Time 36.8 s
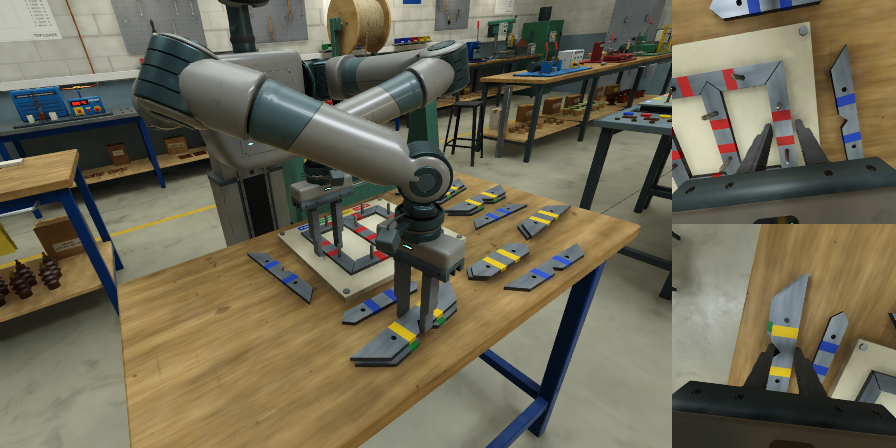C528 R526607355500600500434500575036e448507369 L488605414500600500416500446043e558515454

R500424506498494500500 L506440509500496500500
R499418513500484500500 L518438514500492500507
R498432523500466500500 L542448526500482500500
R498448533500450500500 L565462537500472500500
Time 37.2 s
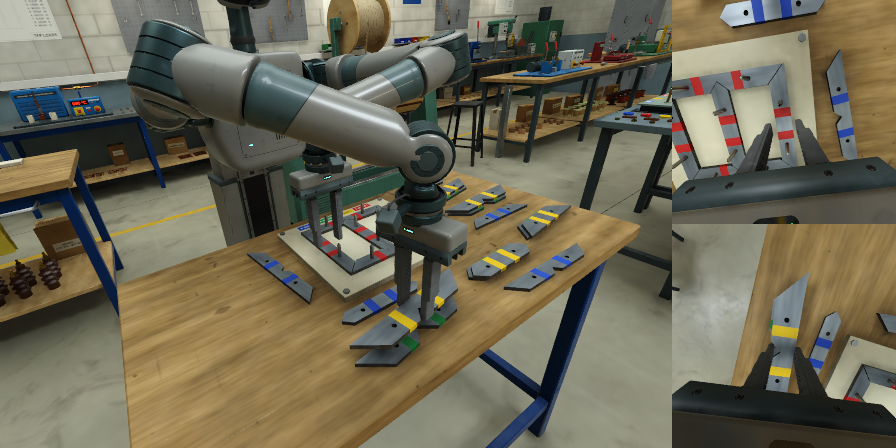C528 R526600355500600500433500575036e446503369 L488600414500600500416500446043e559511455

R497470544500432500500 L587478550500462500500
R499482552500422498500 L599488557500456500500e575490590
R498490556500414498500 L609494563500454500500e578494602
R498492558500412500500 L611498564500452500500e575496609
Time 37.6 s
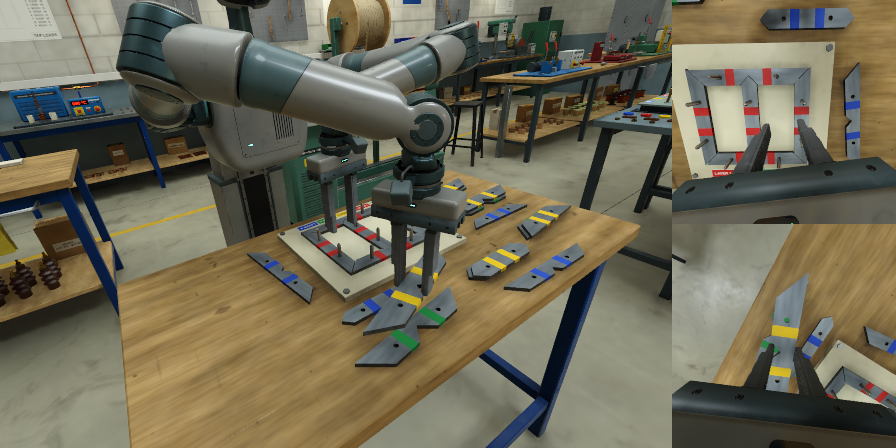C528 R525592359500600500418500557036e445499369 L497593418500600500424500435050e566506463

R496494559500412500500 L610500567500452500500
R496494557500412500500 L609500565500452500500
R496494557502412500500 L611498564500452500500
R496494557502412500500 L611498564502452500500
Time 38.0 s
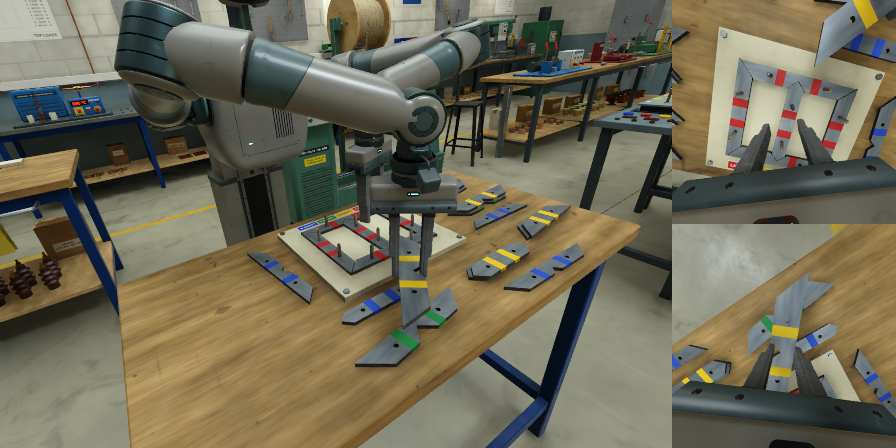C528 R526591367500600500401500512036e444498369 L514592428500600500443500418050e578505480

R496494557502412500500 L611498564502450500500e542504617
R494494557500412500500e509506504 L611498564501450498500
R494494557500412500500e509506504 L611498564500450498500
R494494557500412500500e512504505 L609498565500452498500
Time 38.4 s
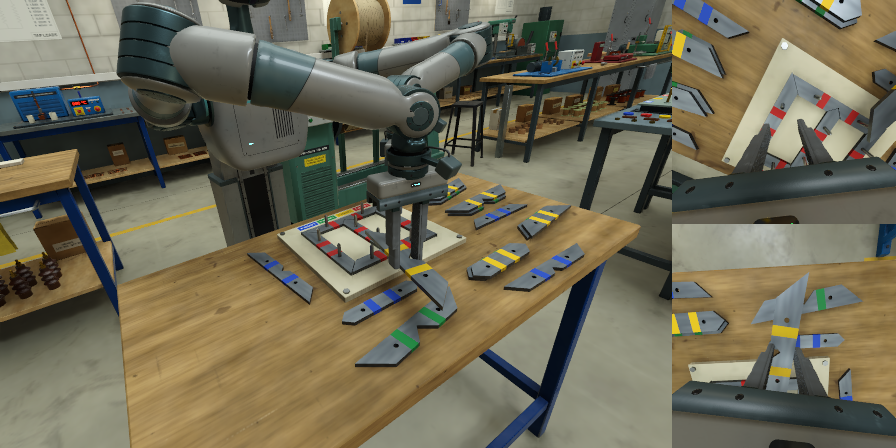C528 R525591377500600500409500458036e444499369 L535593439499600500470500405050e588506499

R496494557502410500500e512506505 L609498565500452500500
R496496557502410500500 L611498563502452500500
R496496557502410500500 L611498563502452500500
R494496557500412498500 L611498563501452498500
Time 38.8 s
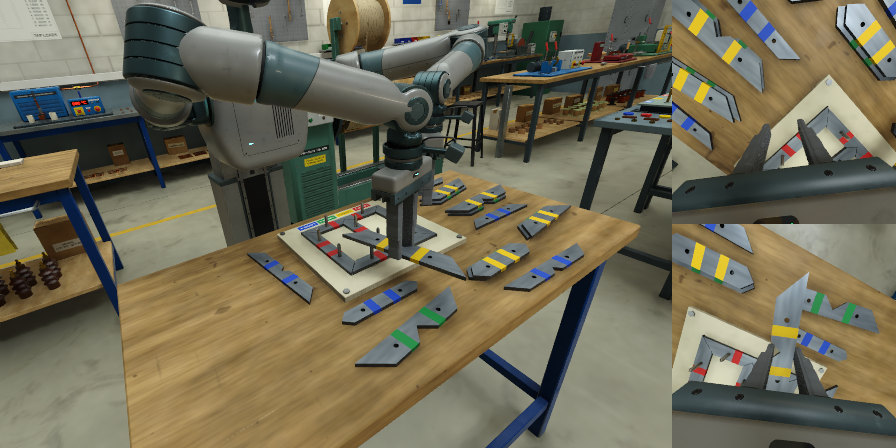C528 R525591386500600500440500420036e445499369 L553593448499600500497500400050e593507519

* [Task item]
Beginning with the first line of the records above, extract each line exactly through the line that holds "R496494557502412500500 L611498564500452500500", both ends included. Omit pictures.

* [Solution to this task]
Time 36.8 s
C528 R526607355500600500434500575036e448507369 L488605414500600500416500446043e558515454

R500424506498494500500 L506440509500496500500
R499418513500484500500 L518438514500492500507
R498432523500466500500 L542448526500482500500
R498448533500450500500 L565462537500472500500
Time 37.2 s
C528 R526600355500600500433500575036e446503369 L488600414500600500416500446043e559511455

R497470544500432500500 L587478550500462500500
R499482552500422498500 L599488557500456500500e575490590
R498490556500414498500 L609494563500454500500e578494602
R498492558500412500500 L611498564500452500500e575496609
Time 37.6 s
C528 R525592359500600500418500557036e445499369 L497593418500600500424500435050e566506463

R496494559500412500500 L610500567500452500500
R496494557500412500500 L609500565500452500500
R496494557502412500500 L611498564500452500500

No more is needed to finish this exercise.